Hall and Young fly past France and put England in line for World Cup last eight

It is all going to precisely to plan for England at the World Cup so far. Two games, two wins and barring what would be the greatest upset of all-time against Greece next week, top spot in Group A and a purported easier route to next month’s final is almost secure.

While last Saturday’s win over Samoa was near-perfect, this victory against a gallant French side was not without moments of concern for the ultra-demanding Shaun Wane. After half an hour, the prospect of another convincing win was firmly on the cards, with England leading 18-0 and superb value for it.

But France are improving and by half-time they had reduced the deficit to six points. They were unable to transform that into a shock result by the end but England let their guard slip, and France took advantage. If they do that against Australia or New Zealand, they will be punished in a much more ruthless fashion.

Wane read his side the proverbial riot act at half-time and they responded.

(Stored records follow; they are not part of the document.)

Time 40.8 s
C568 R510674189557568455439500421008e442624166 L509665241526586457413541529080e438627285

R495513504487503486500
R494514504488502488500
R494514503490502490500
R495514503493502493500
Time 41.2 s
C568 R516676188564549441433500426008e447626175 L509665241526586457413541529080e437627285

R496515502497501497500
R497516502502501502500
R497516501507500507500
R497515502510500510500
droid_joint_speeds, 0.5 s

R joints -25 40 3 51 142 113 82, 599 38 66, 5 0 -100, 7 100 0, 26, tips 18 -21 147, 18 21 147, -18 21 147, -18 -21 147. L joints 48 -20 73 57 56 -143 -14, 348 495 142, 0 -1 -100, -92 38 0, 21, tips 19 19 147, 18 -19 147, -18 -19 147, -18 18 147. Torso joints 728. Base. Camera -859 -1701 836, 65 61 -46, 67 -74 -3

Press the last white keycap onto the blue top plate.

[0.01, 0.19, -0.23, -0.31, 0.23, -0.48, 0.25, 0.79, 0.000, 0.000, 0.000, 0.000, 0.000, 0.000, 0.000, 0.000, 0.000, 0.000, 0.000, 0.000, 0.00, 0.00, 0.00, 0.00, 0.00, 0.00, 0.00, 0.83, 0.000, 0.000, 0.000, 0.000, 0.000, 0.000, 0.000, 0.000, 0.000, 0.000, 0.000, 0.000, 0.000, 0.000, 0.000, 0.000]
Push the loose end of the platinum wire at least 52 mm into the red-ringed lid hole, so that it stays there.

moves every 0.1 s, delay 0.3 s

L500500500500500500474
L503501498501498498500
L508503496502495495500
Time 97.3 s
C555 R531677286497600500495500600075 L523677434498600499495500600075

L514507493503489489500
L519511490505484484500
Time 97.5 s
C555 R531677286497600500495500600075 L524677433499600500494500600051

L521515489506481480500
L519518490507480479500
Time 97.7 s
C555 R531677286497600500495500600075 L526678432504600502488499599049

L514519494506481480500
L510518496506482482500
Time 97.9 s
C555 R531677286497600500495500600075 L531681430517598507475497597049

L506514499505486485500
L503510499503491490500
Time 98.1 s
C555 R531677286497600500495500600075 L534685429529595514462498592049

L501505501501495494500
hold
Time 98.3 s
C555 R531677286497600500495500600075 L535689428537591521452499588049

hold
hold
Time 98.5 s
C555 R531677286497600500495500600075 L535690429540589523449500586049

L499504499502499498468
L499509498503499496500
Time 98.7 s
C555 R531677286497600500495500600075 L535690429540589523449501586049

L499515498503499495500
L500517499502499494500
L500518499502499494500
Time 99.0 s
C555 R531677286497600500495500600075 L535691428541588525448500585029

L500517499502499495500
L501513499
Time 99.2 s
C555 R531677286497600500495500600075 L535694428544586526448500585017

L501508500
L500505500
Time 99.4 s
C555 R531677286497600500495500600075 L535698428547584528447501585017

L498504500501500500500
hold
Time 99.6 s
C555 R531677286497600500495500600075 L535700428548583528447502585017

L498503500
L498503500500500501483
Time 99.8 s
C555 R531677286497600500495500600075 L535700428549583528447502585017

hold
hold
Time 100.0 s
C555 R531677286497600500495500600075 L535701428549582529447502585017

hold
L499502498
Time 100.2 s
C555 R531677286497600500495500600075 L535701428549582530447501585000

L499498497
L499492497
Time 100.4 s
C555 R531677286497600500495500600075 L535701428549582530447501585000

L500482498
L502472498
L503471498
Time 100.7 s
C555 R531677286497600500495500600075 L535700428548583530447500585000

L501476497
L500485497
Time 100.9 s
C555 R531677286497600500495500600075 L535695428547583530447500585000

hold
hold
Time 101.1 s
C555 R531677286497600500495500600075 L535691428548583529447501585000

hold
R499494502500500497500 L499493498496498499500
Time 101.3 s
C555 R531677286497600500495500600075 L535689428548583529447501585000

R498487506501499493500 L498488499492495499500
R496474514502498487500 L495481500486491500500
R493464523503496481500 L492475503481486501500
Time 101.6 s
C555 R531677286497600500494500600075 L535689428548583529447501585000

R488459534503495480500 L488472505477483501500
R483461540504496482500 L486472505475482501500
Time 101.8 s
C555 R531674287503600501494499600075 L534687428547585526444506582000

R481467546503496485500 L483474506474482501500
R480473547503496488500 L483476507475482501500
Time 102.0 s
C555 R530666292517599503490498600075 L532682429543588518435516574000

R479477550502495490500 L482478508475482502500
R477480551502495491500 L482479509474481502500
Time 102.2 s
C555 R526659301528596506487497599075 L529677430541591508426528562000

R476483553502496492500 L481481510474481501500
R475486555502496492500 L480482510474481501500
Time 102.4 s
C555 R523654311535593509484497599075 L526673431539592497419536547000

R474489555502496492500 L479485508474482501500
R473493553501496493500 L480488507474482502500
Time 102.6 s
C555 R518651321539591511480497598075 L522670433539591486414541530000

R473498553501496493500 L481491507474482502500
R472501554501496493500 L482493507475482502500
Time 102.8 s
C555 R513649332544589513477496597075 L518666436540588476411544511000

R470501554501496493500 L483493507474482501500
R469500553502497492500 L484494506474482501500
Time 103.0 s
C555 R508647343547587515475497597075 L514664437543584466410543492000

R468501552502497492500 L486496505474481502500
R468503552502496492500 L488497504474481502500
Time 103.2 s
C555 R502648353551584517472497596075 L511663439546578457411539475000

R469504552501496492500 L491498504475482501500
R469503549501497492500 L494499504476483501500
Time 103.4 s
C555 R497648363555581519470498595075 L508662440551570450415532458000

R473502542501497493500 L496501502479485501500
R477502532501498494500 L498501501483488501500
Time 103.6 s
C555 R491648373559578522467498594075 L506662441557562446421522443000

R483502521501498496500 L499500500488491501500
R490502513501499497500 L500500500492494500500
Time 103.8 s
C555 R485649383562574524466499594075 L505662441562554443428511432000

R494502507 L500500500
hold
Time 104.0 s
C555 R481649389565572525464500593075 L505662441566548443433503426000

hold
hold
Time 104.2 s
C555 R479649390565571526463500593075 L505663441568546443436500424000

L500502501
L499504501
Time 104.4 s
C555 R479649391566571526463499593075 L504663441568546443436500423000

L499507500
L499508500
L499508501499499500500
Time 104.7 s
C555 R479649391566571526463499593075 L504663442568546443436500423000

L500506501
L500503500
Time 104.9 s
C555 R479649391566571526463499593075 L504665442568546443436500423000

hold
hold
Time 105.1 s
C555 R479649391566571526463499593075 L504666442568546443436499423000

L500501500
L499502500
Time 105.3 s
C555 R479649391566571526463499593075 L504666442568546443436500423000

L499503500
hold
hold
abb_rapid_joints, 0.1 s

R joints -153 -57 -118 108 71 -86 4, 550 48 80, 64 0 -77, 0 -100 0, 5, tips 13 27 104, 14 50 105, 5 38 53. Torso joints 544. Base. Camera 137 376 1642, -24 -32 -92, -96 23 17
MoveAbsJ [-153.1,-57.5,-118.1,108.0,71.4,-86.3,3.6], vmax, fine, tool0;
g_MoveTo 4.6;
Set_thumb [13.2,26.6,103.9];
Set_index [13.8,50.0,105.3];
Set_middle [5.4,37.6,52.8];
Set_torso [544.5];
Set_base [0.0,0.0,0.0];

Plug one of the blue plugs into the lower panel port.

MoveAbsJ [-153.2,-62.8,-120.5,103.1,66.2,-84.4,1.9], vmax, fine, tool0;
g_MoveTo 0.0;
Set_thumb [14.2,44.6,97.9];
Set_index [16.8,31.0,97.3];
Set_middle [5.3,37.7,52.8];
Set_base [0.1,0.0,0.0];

They moved through the gears in efficient manner during the second half, with a run of 24 unanswered points and standout displays from the likes of George Williams and Victor Radley decisive. Wane’s ability to convince Radley, whose father is from Sheffield, to pick England over Australia looks a masterstroke.

“I knew we could do better,” Wane said about the message he delivered to the players at the break. “I was frustrated because in that first 20 minutes we were outstanding. The second 20, we went away from that but I don’t want to talk France down, either. In patches, we can defend better but the blueprint was there in that first 20.”

Wane handed several players who were overlooked last week a chance to impress here, with Ryan Hall among them. The Hull KR winger certainly seized the opportunity, with his two tries inside the opening 15 minutes helping put the hosts 12-0 ahead. Radley was influential in England’s third, as his break teed up Luke Thompson to extend the lead.

At that point, England were in complete control. But France fought back, albeit aided by the hosts slipping in their standards. In the end, the tries from Arthur Mourgue and Éloi Pélissier which made it 18-12 at the break merely stirred the hosts into life in the second half. But make no mistake about it, they had given the hosts a real fright.

Their challenge next week is doing the same against Samoa, with the winner almost certain to claim second spot behind England and a place in the quarter-finals. “I am proud of the effort of the boys,” France coach, Laurent Frayssinous, said. “We challenged a great England team in a few areas which is what we wanted to do. We are not at their level yet but we want to be.”

French rugby league is moving in the right direction but England were simply too good for them in the second half. A home World Cup is about capturing the imagination of the public, and few English players do that like Dom Young. The Newcastle Knights winger is a superstar in the making and whenever he touches the ball, you sense the crowd rise to their feet in anticipation.

That was evident with the two tries he scored in the second half which helped swing the balance convincingly back in England’s favour after that wobble as half-time approached. They calmed any nerves of a grand French shock six minutes after the restart, when John Bateman’s clever run was finished by Elliott Whitehead to make it 24-12.

That clicked England back into gear. Andy Ackers kicked through for Radley to get the try his performance deserved before Young took centre-stage. The winger finished an exhilarating move started by Radley to put the result beyond doubt before picking off a Pélissier pass to race the length of the field and crank the decibel level inside the stadium up a notch or two. Young is an undoubted roof-raiser.

France claimed a consolation in the final moments through Arthur Romano but the result had long since been decided. There is room for improvement, but the early signs look promising for Wane and his side.